I read Timmeh's column. It reminded me of my own father. And how he taught me to fire up the bullshit detector at 500 yards. And I also thought about the paragon of fathers being held up to most Americans by Timmeh - Big Russ, through those books he wrote.

Most of our fathers were no different than Big Russ. Hell, like Big Russ, my father lied about his age to enlist in WWII as well. He worked three jobs. He bought our first house with his GI bill. I remember Christmases, birthdays, when he sold scrap metal and hustled in a pool hall to make extra money, so his children had the best clothes, food on the table, and a little allowance when my brothers and I went to school. My father could probably buy and sell Big Russ every day of the week and twice on weekends.

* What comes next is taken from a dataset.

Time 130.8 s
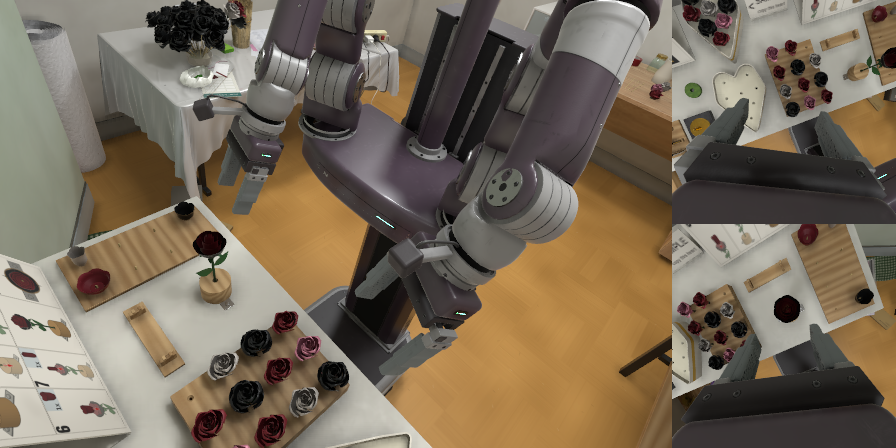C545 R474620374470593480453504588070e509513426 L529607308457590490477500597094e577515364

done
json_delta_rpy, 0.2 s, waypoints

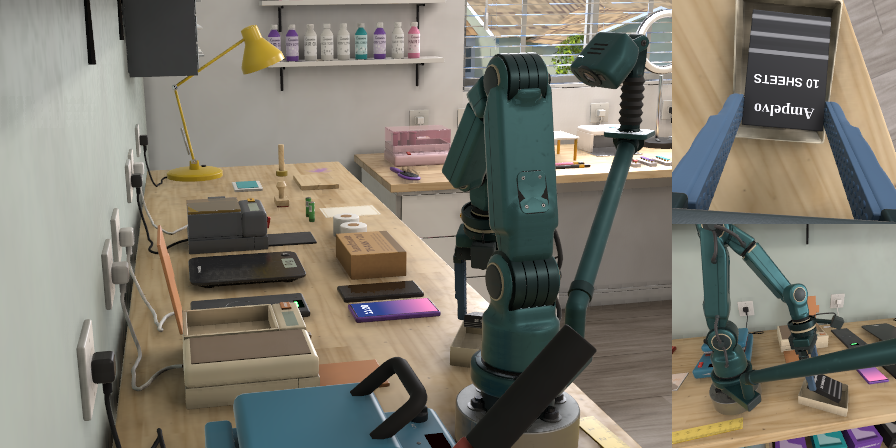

You may not ever see anything written about Burdett Stills, Jr.; what a great father he was. But he was my father, and though not always perfect, he did the best he could with what he knew at the time he knew it. And I am the woman I am today because of what he taught me.

While Timmeh writes a book about similar experiences, and because he was a high-priced media whore verses being a real, Greg Palast-Jackson Baker-Chris Davis-Steve Gilliard type of journalist, he got fat paid for spouting the same accolades about his father that any of us could have about spouted about our own fathers. All the while, he literally shits on everything and every value Big Russ ever taught him, because his DC Masters were greater than his own humble father.

That's why I titled this piece "On Bullshit". That, and the fact that there's a book out with the same title. Plus, I think my father would be pleased because he always called people on their bullshit. He had a Ph.D in "Bullshitology".